Penn State

Trustees file lawsuit over Penn State Alumni Association election snub

Four Penn State alumni trustees have filed suit against the Penn State Alumni Association. Clockwise from top left: Anthony Lubrano, Alice Pope, Bill Oldsey and Ted Brown.
Four Penn State alumni trustees have filed suit against the Penn State Alumni Association. Clockwise from top left: Anthony Lubrano, Alice Pope, Bill Oldsey and Ted Brown.

Four alumni trustees who were denied slots on the Penn State Alumni Association ballot have taken their case to court.

Ted Brown, Anthony Lubrano, Bill Oldsey and Alice Pope have filed a lawsuit in Centre County court asking for an injunction that would add their names to the 32 other candidates in contention for 10 seats on the alumni council.

“With heavy hearts but with moral certainty, we take this action,” they said in a press release Tuesday. “The willful violation of its own bylaws by the leadership of the PSAA to keep our names off the ballot forces us to bring suit against the alumni association of the university we love and serve.”

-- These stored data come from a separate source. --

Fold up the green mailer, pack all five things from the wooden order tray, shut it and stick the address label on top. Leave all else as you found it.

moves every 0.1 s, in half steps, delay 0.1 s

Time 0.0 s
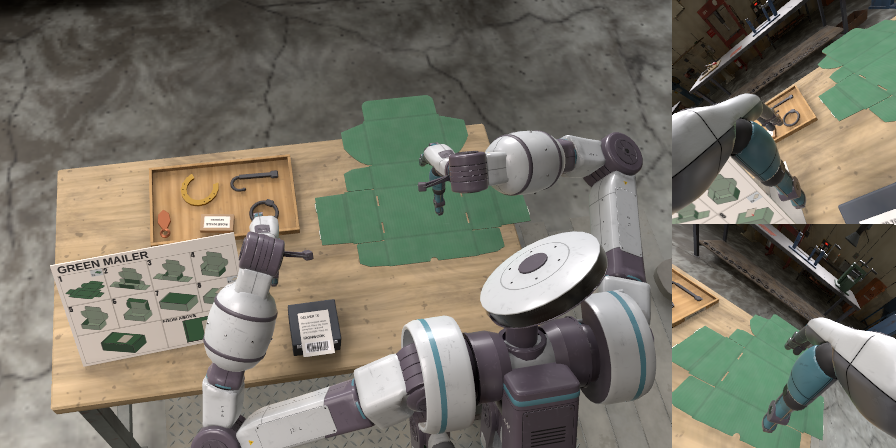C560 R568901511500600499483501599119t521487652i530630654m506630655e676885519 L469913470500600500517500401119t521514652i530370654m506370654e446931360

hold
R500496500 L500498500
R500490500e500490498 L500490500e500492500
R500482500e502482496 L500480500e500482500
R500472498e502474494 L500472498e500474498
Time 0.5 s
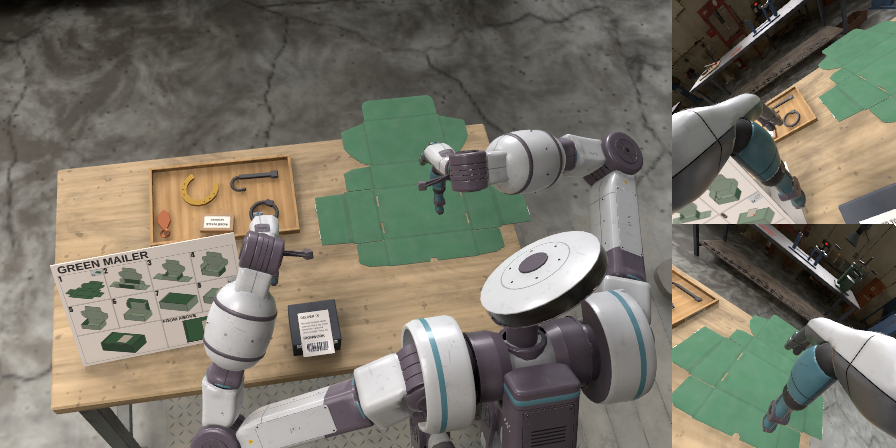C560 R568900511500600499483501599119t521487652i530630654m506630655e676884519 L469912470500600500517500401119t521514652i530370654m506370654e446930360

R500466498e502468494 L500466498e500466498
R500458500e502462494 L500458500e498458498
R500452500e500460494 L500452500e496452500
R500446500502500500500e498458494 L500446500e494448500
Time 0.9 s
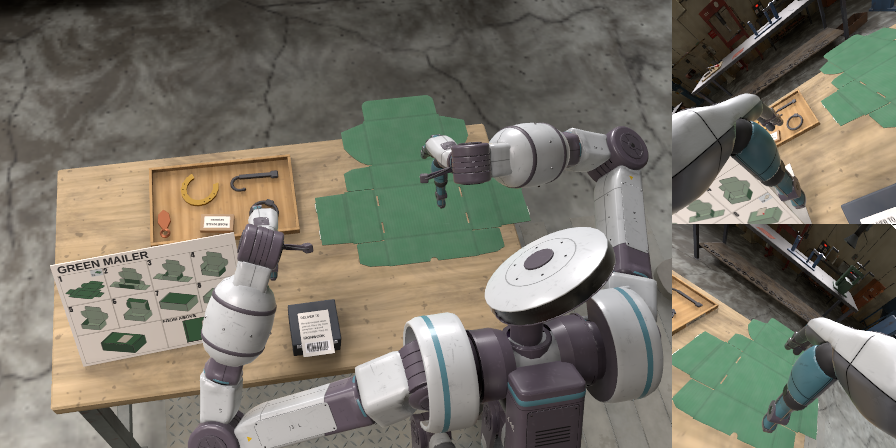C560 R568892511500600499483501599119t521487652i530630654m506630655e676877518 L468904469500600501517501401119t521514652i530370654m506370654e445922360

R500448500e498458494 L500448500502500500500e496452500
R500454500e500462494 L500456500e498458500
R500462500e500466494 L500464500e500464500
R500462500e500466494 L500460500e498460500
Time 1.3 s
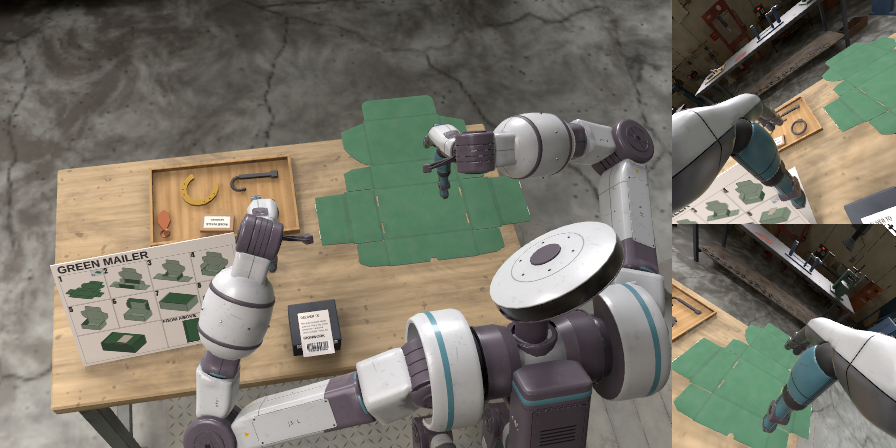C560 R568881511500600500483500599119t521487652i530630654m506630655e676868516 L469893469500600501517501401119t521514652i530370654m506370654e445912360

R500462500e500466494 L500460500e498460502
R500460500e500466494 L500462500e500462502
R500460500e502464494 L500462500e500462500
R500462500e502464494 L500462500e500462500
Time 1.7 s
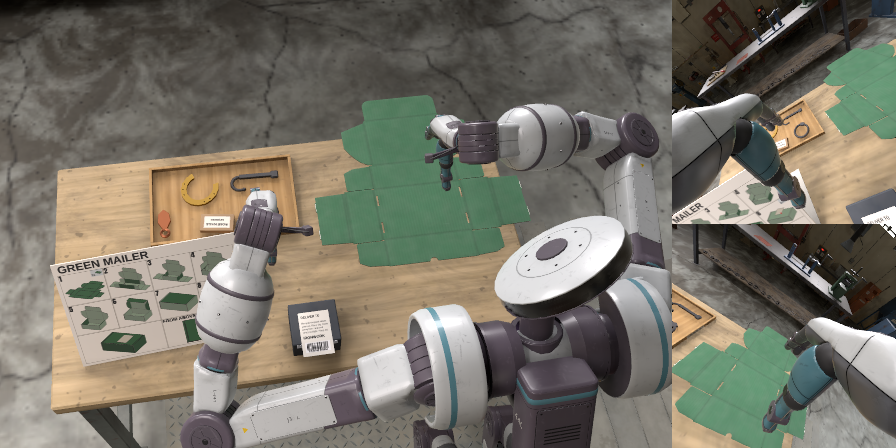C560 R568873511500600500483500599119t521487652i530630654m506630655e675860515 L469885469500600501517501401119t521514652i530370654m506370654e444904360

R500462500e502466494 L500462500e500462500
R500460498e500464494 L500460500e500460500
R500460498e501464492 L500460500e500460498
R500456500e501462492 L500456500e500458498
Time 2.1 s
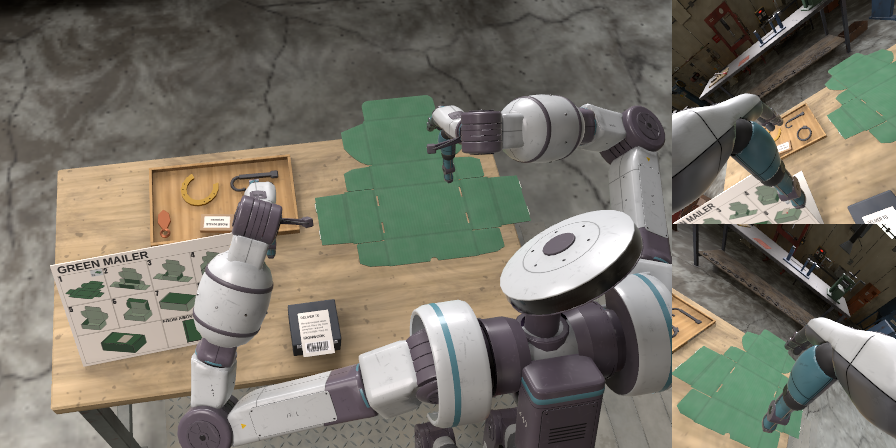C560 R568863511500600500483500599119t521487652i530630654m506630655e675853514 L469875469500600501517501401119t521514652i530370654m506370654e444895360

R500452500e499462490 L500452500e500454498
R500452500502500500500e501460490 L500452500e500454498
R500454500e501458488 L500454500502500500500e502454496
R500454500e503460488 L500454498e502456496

The situation started more than two months ago, after the PSAA nominating committee decided it wasn’t appropriate to have the trustees involved in the association’s leadership.

According to Executive Director Roger Williams, having the four on the council would be a conflict of interest that would have “the potential to compromise our autonomy and independence.”

The trustees disagree.

“There is no justification for PSAA to refuse to place any of the plaintiffs’ names on the ballot for council,” their court filing states.

The association has already been sued by another candidate denied a berth and, in answer, told the court James Smith’s name would be added, along with another would-be candidate, Elizabeth Morgan. Both names have since been added to the list of candidates on the PSAA website.

However in an April 6 letter to council members, Williams said there would be no change of heart regarding the trustees, who had warned of litigation.

“What do the leaders of the PSAA fear? In the end, this matter can be resolved quickly by placing our names on the ballot and allowing the nearly 180,000 members of the PSAA to choose for themselves who they want to represent them on council,” the trustees wrote.

PSAA is the largest dues-paying alumni association in the world and has been for 10 years, according to its website. It represents 631,000 graduates of the university and has been in existence since 1870.